L.WILLATT, EAST ANGLIAN REGIONAL GENETICS SERVICE/SCIENCE PHOTO LIBRARY

ダウン症候群の約3%は,46本の正常な数の染色体を有するが,21番染色体の過剰部分が他の染色体上に転座している(これによる異常染色体は1本として数える)。

最も頻度の高い転座はt(14;21)であり,この場合,21番染色体の過剰部分は14番染色体に付着している。t(14;21)転座例の約半数は両親とも正常核型であるが,このことは,その転座がde novoであったことを意味している。残る半数においては,一方の親(ほぼ全例で母親)が表現型は正常であるが染色体を45本しか有しておらず,そのうちの1つがt(14;21)となっている。理論的には,保因者である母親の児がダウン症候群を有する確率は1/3であるが,実際のリスクはこれよりも低い(約1/10)。一方,父親が保因者である場合のリスクは1/20に過ぎない。

次に頻度が高い転座はt(21;22)である。このケースでは,保因者である母親の児がダウン症候群を有する確率は約1/10であり,父親が保因者であるときのリスクはこれより低い。

過剰な21番染色体が別の21番染色体に付着した場合に発生する21q21q転座は,上記よりはるかにまれである。親が21q21q転座の保因者またはモザイク(正常な細胞と21q21q転座を伴う染色体数45本の細胞が混在する)であるかどうかを特定することが特に重要となる。このケースでは,転座保因者の児はダウン症候群または21モノソミーのいずれかとなる(後者は典型的には生存不可能である)。親がモザイクの場合も,リスクは同様であるが,染色体が正常な児が産まれる可能性もある。

ダウン症候群のモザイクは,胚内での細胞分裂中の不分離(染色体が分離細胞へ移行できない場合)によって生じるものと推測される。モザイク型ダウン症候群の個人には2つの細胞系列があり,1つは正常な染色体数46本の細胞系列,もう1つは過剰な21番染色体を含む47本の細胞系列である。知能予後および医学的合併症のリスクは脳などそれぞれ異なる組織中の21トリソミー細胞の比率に依存すると考えられる。しかし臨床では,体内の1つ1つの細胞の核型を確認することは不可能なため,リスクを予測できない。モザイク型ダウン症候群の一部では,非常に軽微な臨床徴候しかみられず知能も正常であるが,たとえ検出可能なモザイクがない症例でも,非常に多様な所見を示す可能性がある。片方の親に21トリソミーの生殖細胞系列モザイクがある場合は,2人目の罹患児が産まれるリスクが母体年齢に基づくリスク以上に高くなる。

ダウン症候群の病態生理

染色体不均衡により生じる大半の病態と同様に,ダウン症候群では複数の器官系が侵され,構造的異常と機能的異常の両方が引き起こされる()。全ての個人に全ての異常がみられるわけではない。

表&コラム
表&コラム

大半の症例でいくらかの認知障害がみられ,重度(IQ20~35)から軽度(IQ50~75)までに及ぶ。粗大運動および言語発達の遅滞も生後早期から明らかとなる。しばしば身長が低く,肥満のリスクが高い。

罹患した新生児の約50%に先天性心疾患がみられ,心室中隔欠損症と共通房室弁口(心内膜床欠損症)が最も多くみられる。

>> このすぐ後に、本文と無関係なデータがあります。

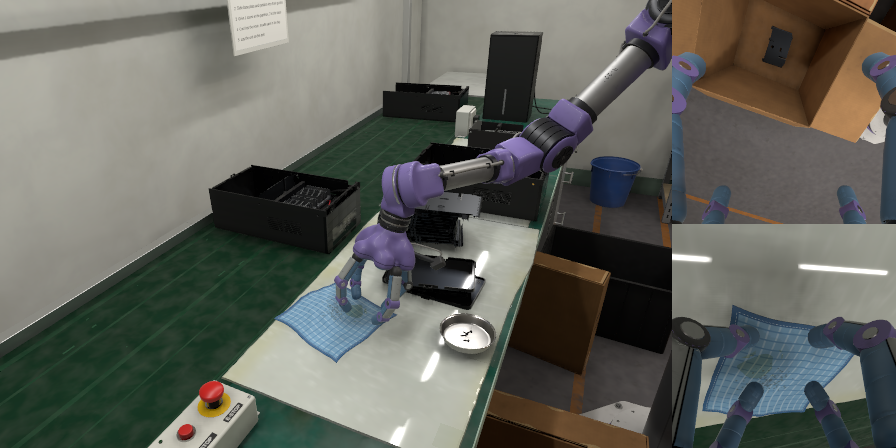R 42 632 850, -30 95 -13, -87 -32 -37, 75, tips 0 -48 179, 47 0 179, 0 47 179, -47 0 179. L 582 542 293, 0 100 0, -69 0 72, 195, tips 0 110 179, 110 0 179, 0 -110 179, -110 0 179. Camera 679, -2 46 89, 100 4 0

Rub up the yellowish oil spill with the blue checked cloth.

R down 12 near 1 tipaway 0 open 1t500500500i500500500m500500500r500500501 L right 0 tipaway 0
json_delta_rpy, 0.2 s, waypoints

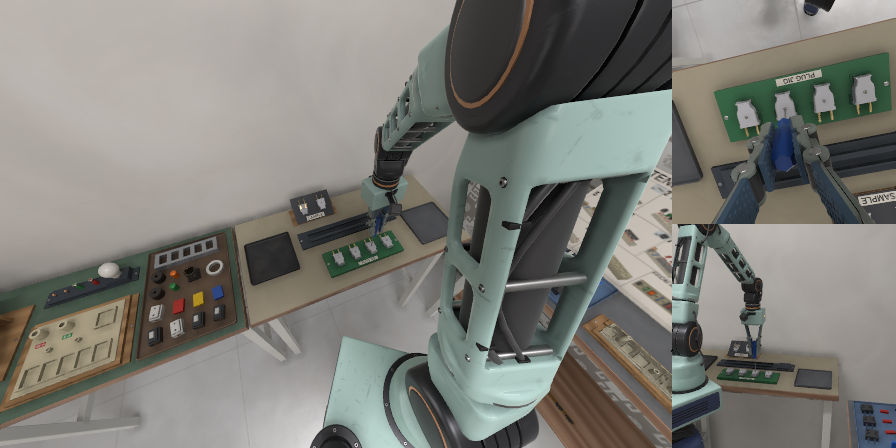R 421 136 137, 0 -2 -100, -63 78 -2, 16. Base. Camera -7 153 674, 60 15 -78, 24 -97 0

約5%の症例で先天性消化管異常,特に十二指腸閉鎖(ときに輪状膵を合併する)がよくみられる。ヒルシュスプルング病セリアック病も比較的頻度が高い。多くの症例で甲状腺疾患(甲状腺機能低下症が最も多い)や糖尿病などの内分泌障害が発生する。後頭環椎および環軸椎の過可動性や頸椎形成異常によって後頭環椎および頸部不安定性が発生する可能性があり,それにより筋力低下や麻痺が生じることがある。約60%で先天性白内障,緑内障,斜視屈折異常などの眼障害がみられる。大半の症例で難聴がみられ,耳感染症が非常によくみられる。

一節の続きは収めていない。